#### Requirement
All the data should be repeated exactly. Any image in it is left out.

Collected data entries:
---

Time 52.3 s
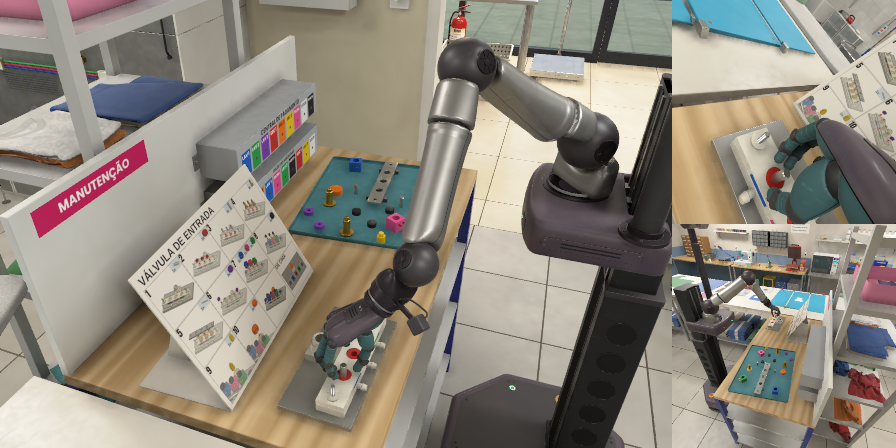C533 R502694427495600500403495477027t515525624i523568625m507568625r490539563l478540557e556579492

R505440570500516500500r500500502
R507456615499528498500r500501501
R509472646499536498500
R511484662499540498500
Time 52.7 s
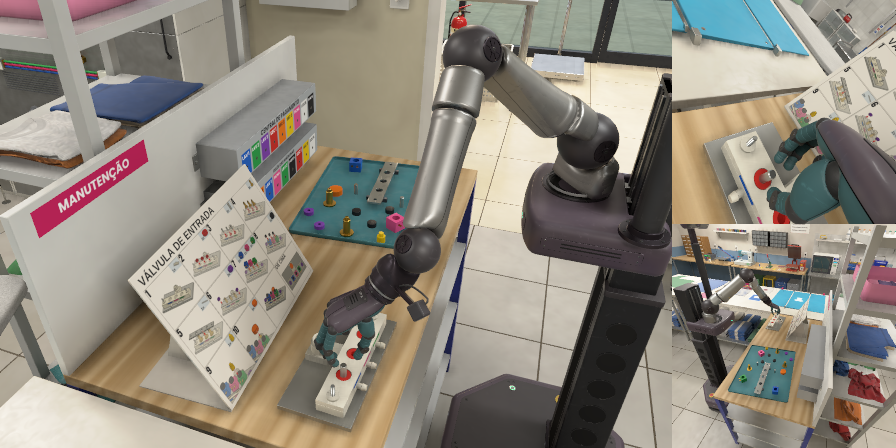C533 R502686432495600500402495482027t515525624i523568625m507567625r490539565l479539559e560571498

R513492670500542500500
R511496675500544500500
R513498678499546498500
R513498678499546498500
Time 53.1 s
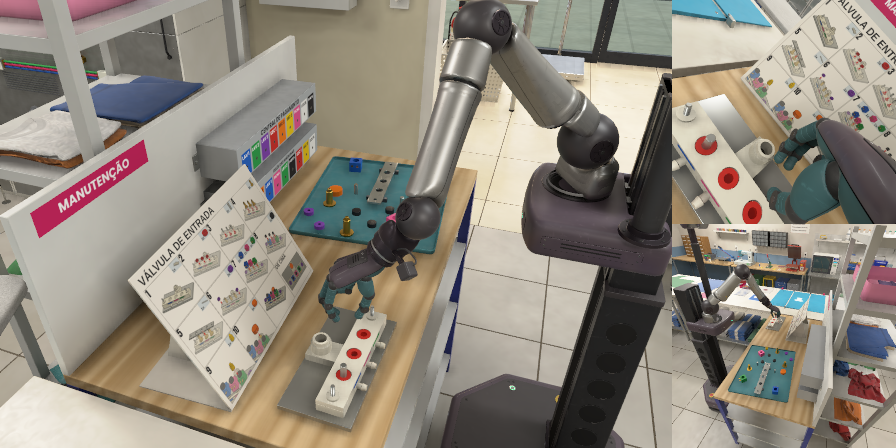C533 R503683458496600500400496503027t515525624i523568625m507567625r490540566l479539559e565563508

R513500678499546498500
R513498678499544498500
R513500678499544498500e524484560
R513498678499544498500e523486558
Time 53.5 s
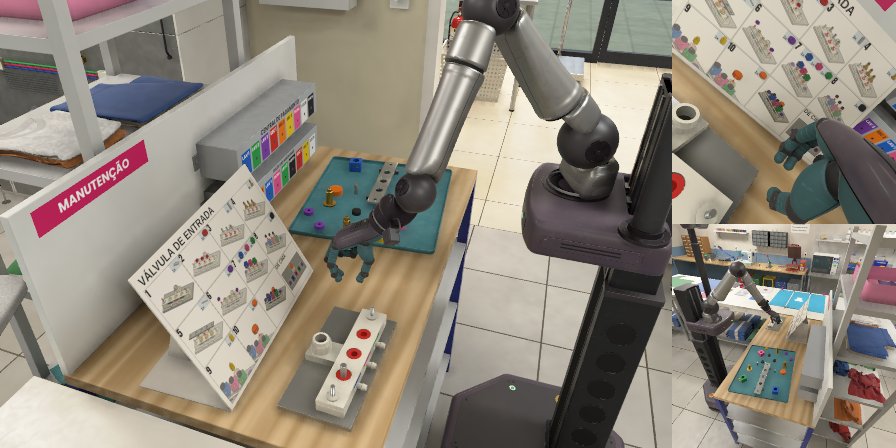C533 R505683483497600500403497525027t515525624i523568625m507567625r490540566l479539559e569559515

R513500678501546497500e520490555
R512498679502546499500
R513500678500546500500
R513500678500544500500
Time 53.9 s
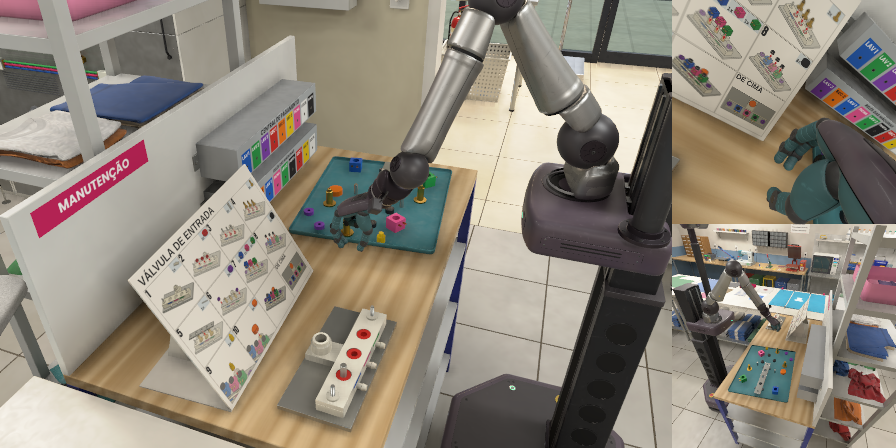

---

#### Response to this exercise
Time 52.3 s
C533 R502694427495600500403495477027t515525624i523568625m507568625r490539563l478540557e556579492

R505440570500516500500r500500502
R507456615499528498500r500501501
R509472646499536498500
R511484662499540498500
Time 52.7 s
C533 R502686432495600500402495482027t515525624i523568625m507567625r490539565l479539559e560571498

R513492670500542500500
R511496675500544500500
R513498678499546498500
R513498678499546498500
Time 53.1 s
C533 R503683458496600500400496503027t515525624i523568625m507567625r490540566l479539559e565563508

R513500678499546498500
R513498678499544498500
R513500678499544498500e524484560
R513498678499544498500e523486558
Time 53.5 s
C533 R505683483497600500403497525027t515525624i523568625m507567625r490540566l479539559e569559515

R513500678501546497500e520490555
R512498679502546499500
R513500678500546500500
R513500678500544500500
Time 53.9 s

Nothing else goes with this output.